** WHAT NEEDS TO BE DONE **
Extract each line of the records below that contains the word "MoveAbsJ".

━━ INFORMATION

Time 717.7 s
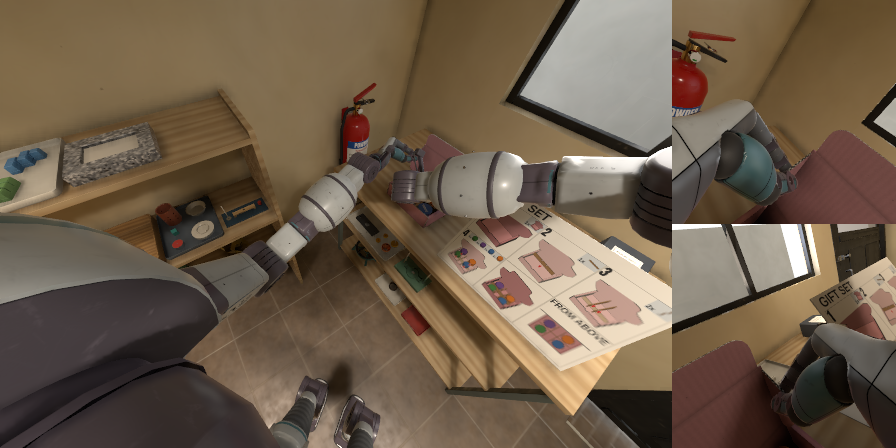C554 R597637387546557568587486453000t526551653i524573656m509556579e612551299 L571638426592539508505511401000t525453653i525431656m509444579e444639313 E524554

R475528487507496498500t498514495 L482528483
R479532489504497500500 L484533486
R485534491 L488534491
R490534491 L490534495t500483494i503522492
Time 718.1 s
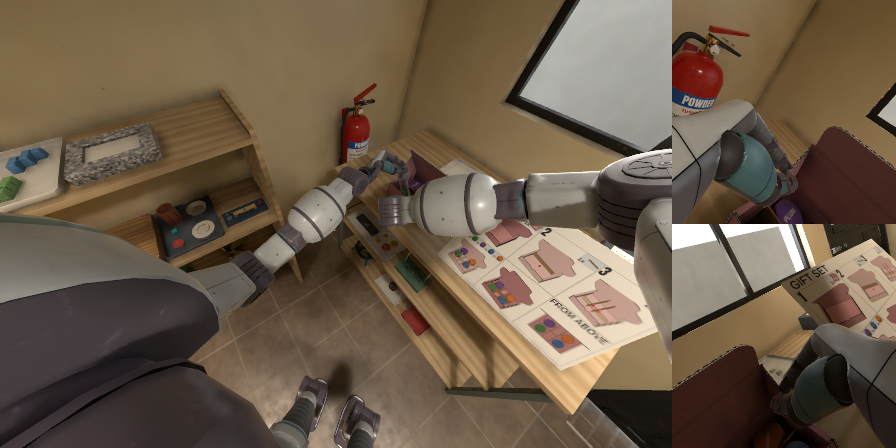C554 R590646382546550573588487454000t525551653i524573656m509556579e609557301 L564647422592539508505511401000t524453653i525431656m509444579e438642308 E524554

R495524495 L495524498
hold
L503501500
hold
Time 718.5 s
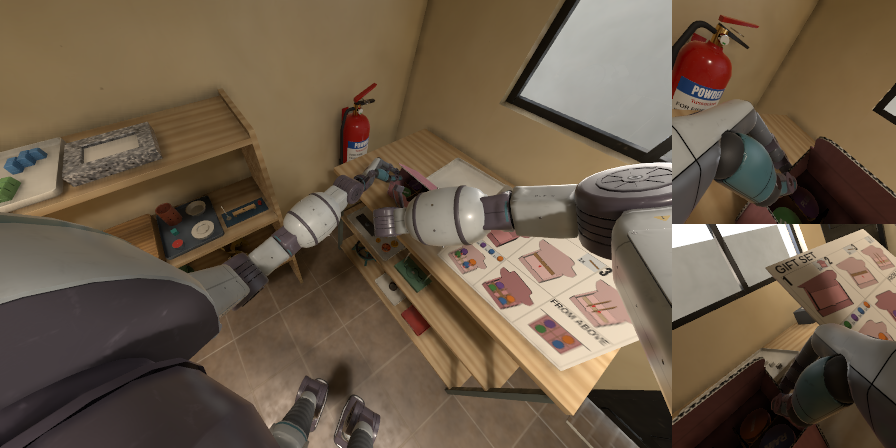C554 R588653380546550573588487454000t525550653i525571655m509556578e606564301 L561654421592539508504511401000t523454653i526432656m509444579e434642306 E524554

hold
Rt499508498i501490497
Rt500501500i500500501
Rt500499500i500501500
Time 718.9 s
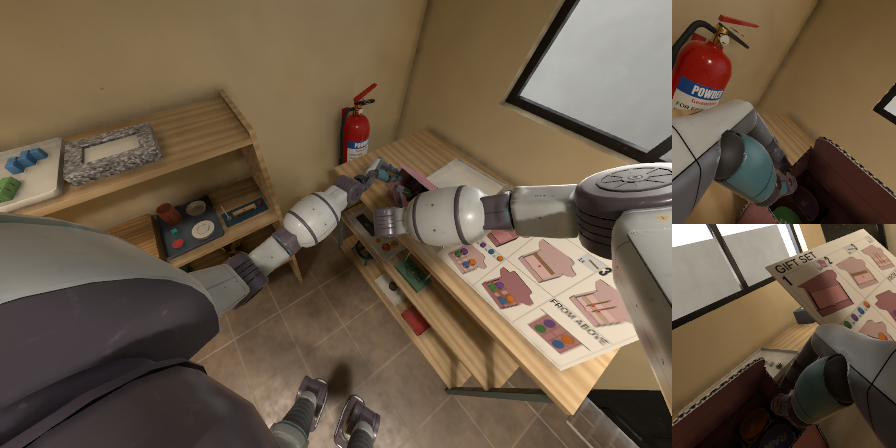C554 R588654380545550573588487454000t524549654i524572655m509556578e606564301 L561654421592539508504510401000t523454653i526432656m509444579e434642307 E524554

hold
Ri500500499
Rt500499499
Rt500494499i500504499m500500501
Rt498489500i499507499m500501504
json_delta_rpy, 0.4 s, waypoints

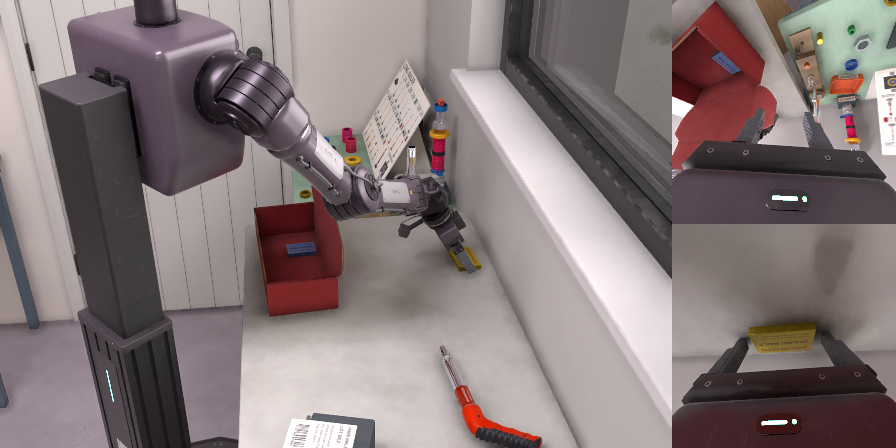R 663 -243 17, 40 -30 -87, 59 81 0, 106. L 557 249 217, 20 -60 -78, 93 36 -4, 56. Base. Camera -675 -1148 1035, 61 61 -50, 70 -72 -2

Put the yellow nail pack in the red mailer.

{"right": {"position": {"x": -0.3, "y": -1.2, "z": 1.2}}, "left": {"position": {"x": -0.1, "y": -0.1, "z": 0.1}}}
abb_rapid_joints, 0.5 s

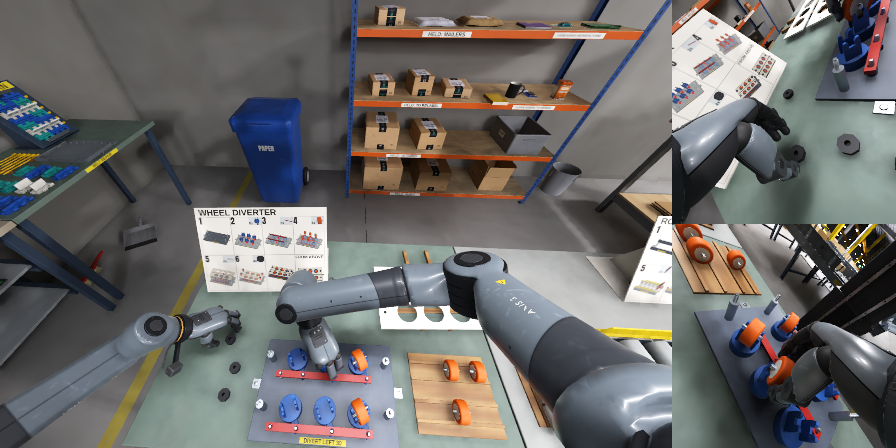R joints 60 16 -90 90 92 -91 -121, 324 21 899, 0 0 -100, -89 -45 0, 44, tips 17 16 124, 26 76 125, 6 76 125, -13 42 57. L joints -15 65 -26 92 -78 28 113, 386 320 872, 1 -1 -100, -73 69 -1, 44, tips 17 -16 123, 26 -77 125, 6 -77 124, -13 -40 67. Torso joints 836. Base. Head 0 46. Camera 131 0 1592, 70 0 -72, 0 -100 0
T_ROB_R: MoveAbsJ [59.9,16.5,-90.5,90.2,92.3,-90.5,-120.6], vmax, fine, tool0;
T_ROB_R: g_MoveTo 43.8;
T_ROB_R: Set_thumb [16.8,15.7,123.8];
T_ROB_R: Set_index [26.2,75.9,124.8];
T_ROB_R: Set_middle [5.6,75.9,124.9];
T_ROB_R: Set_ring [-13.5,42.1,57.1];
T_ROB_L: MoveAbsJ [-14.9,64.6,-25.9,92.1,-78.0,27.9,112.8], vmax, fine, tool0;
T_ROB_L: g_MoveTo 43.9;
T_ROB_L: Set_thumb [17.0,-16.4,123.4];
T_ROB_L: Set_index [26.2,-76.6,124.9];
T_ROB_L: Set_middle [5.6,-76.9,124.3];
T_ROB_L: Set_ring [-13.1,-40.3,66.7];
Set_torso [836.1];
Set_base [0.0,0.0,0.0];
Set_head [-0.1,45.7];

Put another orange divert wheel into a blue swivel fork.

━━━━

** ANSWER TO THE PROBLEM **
T_ROB_R: MoveAbsJ [59.9,16.5,-90.5,90.2,92.3,-90.5,-120.6], vmax, fine, tool0;
T_ROB_L: MoveAbsJ [-14.9,64.6,-25.9,92.1,-78.0,27.9,112.8], vmax, fine, tool0;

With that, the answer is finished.